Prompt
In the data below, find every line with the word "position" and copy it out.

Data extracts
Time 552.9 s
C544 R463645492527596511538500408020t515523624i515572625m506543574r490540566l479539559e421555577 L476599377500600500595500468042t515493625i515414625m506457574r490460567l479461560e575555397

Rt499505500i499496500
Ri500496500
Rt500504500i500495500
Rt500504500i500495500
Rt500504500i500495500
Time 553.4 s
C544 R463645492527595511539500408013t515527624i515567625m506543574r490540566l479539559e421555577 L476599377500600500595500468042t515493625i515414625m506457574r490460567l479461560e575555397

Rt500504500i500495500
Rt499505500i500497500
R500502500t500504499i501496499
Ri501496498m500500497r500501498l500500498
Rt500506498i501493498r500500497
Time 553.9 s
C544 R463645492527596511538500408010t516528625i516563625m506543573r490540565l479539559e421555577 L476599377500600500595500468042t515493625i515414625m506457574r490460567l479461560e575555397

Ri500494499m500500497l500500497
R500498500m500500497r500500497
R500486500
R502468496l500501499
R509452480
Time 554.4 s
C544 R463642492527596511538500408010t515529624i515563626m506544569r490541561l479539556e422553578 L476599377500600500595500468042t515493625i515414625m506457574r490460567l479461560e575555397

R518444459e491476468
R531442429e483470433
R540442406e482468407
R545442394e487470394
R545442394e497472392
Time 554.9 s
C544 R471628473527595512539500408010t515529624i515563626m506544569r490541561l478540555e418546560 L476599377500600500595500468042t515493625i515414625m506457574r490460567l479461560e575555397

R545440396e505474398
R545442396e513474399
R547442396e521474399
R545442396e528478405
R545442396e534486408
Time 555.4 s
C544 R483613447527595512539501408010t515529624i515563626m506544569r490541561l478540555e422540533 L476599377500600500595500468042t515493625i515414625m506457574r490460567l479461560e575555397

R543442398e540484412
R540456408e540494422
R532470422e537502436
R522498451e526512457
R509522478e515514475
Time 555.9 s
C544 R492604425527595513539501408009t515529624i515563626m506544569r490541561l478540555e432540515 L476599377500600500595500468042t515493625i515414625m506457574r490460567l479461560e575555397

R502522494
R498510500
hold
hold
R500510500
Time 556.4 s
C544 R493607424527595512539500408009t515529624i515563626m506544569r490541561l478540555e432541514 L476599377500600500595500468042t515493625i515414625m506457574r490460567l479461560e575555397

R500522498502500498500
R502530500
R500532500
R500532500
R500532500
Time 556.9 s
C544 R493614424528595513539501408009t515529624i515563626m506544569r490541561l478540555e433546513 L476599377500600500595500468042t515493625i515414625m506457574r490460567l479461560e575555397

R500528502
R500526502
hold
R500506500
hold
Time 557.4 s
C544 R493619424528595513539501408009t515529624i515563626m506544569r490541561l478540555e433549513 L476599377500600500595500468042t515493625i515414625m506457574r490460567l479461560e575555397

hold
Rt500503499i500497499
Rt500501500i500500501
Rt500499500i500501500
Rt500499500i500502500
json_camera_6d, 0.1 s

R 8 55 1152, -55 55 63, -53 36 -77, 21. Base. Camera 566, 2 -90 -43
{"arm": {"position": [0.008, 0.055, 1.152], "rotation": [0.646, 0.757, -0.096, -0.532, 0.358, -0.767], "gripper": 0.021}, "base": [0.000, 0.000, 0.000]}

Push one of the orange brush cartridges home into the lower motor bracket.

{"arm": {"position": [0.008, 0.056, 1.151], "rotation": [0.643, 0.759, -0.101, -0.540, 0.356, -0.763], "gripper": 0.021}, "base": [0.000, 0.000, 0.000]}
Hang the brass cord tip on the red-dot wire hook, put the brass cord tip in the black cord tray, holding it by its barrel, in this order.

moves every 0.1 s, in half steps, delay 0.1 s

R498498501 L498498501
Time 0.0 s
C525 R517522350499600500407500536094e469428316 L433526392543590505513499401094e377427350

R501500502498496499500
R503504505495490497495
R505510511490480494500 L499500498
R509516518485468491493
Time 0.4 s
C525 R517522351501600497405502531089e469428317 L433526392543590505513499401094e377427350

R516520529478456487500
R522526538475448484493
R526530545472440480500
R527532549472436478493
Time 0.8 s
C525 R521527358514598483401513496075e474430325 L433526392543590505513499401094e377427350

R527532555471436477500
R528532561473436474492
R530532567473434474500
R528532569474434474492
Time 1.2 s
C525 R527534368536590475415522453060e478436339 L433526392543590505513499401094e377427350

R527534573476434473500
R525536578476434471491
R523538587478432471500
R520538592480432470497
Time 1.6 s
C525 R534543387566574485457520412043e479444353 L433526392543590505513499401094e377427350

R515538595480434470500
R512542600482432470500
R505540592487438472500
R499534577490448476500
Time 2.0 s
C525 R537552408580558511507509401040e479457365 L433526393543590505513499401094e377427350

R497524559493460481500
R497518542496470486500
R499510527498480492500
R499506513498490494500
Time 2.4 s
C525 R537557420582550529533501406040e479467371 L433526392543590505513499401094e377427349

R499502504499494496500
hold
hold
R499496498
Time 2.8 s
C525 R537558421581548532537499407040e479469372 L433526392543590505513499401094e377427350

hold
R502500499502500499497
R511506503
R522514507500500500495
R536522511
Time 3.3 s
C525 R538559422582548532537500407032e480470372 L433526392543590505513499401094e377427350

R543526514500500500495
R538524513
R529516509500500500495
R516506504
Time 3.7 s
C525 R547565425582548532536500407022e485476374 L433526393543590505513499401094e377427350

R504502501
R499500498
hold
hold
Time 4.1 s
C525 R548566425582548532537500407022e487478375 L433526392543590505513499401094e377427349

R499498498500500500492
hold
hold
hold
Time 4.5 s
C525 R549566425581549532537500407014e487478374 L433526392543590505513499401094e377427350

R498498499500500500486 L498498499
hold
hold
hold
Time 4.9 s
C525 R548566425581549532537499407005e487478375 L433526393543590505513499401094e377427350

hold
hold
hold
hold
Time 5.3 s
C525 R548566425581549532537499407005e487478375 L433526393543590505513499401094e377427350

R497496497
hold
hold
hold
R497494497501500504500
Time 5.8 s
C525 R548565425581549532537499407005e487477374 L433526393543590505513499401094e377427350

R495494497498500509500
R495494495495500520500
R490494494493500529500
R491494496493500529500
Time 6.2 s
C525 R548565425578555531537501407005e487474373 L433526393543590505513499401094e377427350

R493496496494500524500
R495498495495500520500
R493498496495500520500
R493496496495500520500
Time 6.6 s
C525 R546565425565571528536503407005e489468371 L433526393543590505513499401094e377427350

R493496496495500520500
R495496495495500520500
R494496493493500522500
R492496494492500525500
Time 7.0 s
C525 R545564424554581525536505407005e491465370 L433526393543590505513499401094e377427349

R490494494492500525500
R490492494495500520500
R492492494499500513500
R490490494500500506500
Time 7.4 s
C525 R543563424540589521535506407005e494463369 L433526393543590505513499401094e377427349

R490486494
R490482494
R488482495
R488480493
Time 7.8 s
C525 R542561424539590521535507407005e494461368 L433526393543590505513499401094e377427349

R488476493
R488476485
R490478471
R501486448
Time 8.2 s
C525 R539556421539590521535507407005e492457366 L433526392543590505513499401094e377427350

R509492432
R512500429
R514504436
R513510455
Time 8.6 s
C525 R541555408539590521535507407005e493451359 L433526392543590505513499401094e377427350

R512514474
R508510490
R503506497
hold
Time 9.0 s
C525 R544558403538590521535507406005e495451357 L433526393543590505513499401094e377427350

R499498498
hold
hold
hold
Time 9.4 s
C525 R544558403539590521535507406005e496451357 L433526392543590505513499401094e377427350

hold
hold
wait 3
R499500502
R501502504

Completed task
{"arm": {"position": [0.008, 0.055, 1.152], "rotation": [0.646, 0.757, -0.096, -0.532, 0.358, -0.767], "gripper": 0.021}, "base": [0.000, 0.000, 0.000]}
{"arm": {"position": [0.008, 0.056, 1.151], "rotation": [0.643, 0.759, -0.101, -0.540, 0.356, -0.763], "gripper": 0.021}, "base": [0.000, 0.000, 0.000]}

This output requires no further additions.